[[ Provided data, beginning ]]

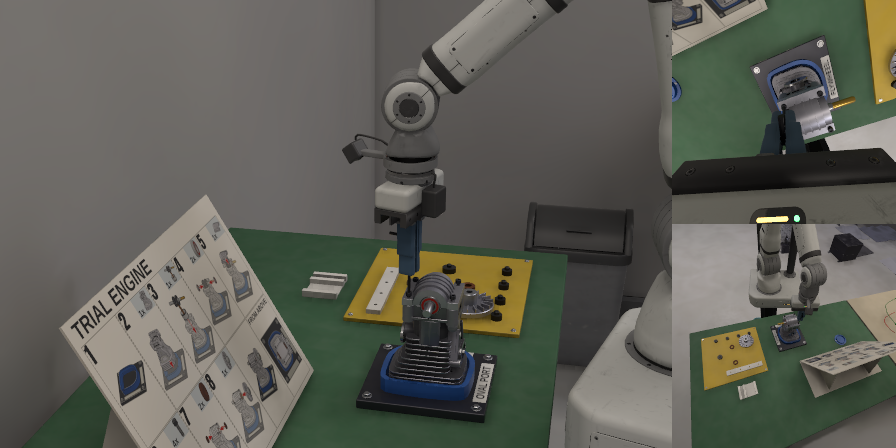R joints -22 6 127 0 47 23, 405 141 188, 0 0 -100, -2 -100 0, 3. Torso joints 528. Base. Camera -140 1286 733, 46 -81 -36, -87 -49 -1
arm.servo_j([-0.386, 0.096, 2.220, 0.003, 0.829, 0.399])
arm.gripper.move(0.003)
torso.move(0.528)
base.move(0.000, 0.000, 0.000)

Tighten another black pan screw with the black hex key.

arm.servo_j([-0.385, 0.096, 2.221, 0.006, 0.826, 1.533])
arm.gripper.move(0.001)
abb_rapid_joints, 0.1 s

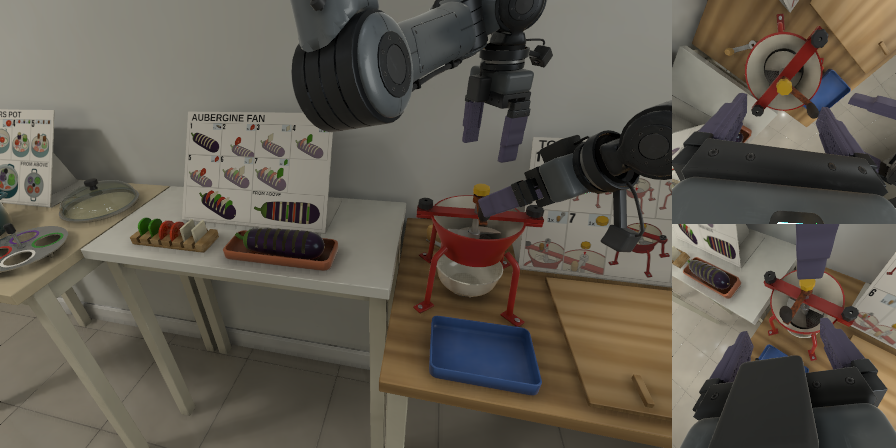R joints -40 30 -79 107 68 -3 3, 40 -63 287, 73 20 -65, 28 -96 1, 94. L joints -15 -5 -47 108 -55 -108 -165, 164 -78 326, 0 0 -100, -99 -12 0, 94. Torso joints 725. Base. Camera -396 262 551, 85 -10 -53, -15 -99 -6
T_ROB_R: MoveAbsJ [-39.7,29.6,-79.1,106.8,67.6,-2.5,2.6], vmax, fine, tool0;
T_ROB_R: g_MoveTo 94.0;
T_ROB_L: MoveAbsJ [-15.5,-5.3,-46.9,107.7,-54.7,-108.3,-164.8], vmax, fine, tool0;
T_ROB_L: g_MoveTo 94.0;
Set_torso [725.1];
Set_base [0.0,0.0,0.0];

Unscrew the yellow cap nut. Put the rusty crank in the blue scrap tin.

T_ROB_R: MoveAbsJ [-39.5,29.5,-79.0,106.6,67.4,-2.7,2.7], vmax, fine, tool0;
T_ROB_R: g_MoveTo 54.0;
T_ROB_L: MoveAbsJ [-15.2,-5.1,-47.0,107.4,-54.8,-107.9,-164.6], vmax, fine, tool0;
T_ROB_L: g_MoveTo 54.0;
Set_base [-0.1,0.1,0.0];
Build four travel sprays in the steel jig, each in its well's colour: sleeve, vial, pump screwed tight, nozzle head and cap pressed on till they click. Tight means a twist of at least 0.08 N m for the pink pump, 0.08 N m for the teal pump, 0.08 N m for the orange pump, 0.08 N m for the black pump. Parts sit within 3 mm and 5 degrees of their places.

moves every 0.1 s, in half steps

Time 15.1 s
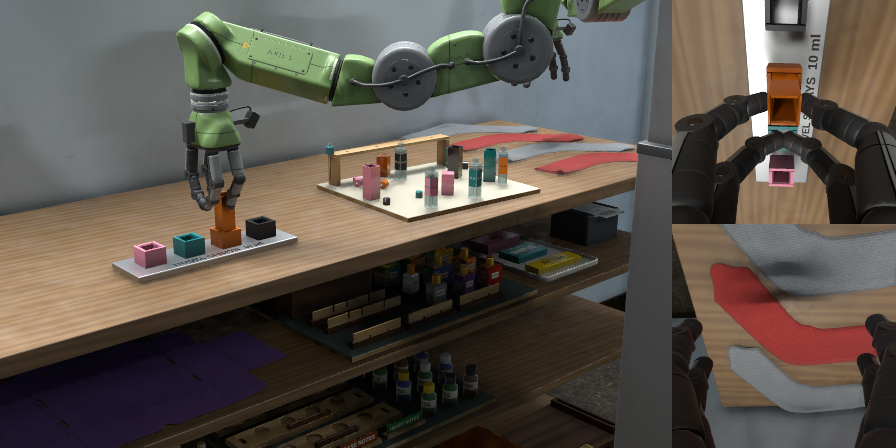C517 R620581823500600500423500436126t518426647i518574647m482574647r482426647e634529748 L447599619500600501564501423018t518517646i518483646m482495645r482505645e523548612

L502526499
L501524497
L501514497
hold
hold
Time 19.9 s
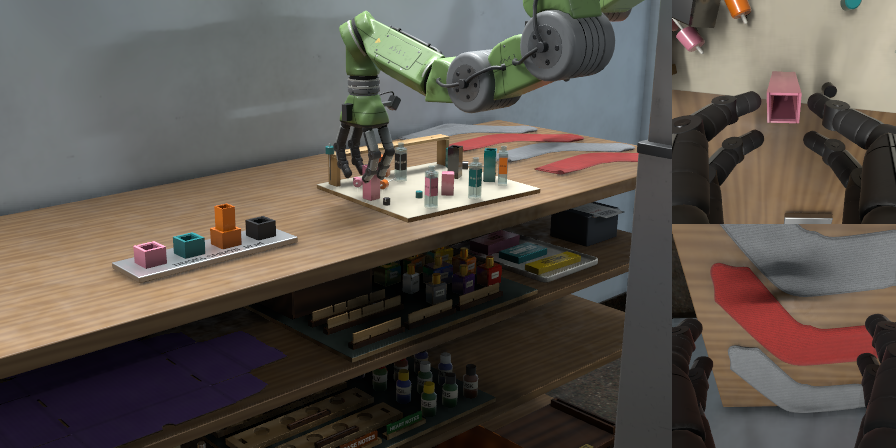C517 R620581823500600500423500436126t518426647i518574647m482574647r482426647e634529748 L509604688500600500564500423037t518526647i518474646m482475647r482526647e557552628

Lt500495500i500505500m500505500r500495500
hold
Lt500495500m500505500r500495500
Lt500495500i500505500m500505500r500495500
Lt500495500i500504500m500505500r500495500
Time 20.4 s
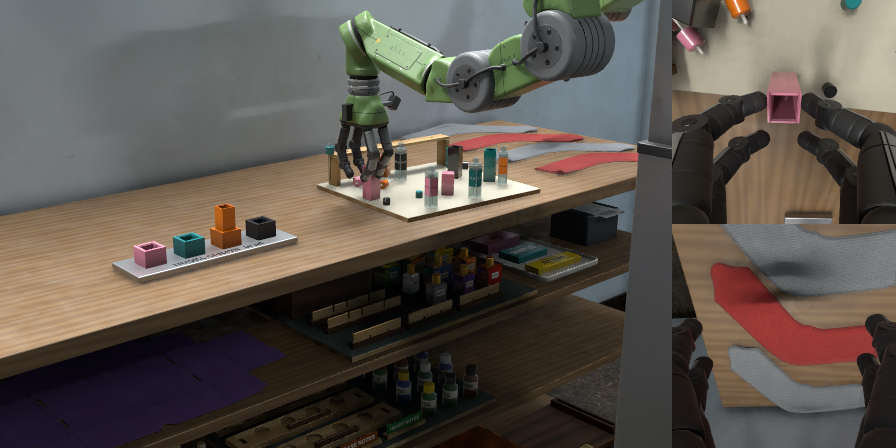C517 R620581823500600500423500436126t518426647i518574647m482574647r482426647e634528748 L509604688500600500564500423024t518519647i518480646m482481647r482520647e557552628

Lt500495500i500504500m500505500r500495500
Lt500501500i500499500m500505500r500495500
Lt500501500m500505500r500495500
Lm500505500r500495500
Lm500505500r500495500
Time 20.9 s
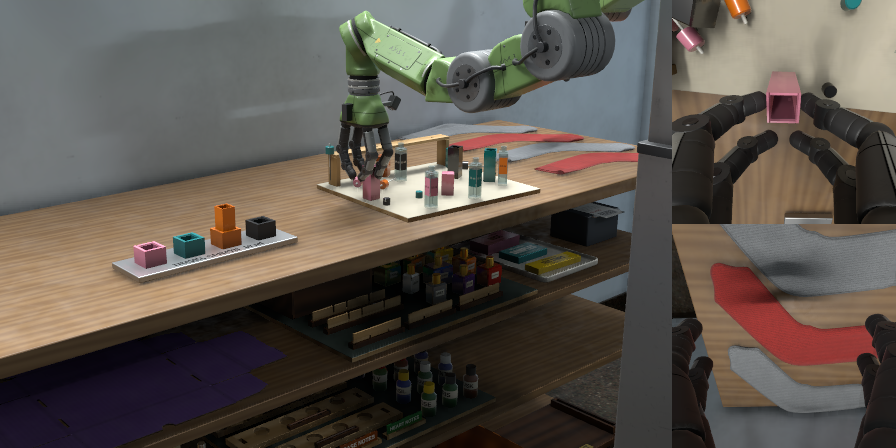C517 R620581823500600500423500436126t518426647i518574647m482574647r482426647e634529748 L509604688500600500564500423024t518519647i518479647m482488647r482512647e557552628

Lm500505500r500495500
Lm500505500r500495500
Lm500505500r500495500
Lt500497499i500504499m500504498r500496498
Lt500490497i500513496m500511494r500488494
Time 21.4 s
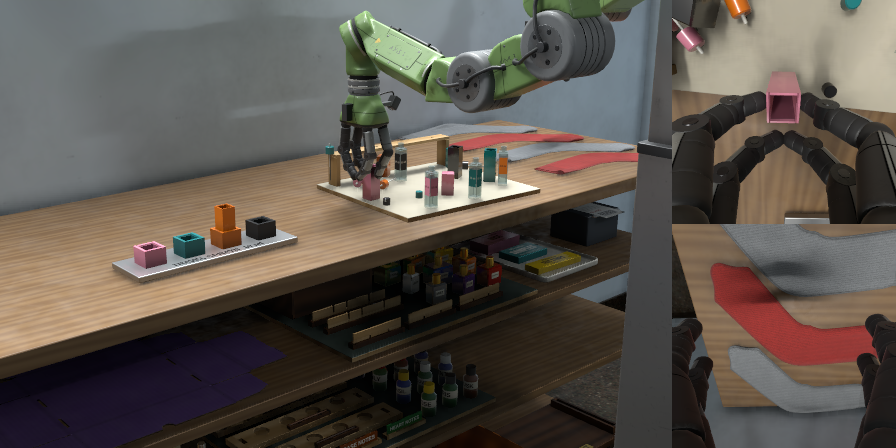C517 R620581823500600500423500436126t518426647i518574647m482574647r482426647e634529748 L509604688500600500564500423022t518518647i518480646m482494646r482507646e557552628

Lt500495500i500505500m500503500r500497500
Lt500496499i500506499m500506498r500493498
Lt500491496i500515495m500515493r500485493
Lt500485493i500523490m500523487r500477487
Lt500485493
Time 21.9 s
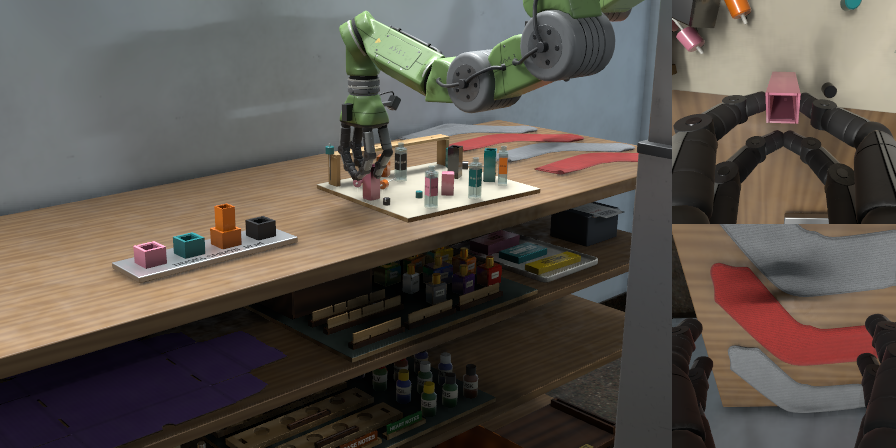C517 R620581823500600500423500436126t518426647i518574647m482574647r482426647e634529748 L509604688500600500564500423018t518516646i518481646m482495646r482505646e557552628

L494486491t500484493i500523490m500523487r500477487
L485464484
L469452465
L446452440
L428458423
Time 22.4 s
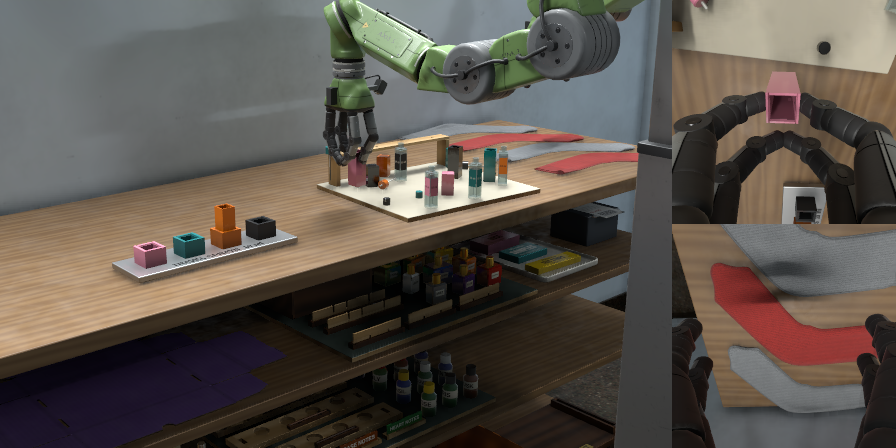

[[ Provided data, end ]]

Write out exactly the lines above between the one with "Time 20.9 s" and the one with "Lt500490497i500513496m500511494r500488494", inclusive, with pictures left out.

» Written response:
Time 20.9 s
C517 R620581823500600500423500436126t518426647i518574647m482574647r482426647e634529748 L509604688500600500564500423024t518519647i518479647m482488647r482512647e557552628

Lm500505500r500495500
Lm500505500r500495500
Lm500505500r500495500
Lt500497499i500504499m500504498r500496498
Lt500490497i500513496m500511494r500488494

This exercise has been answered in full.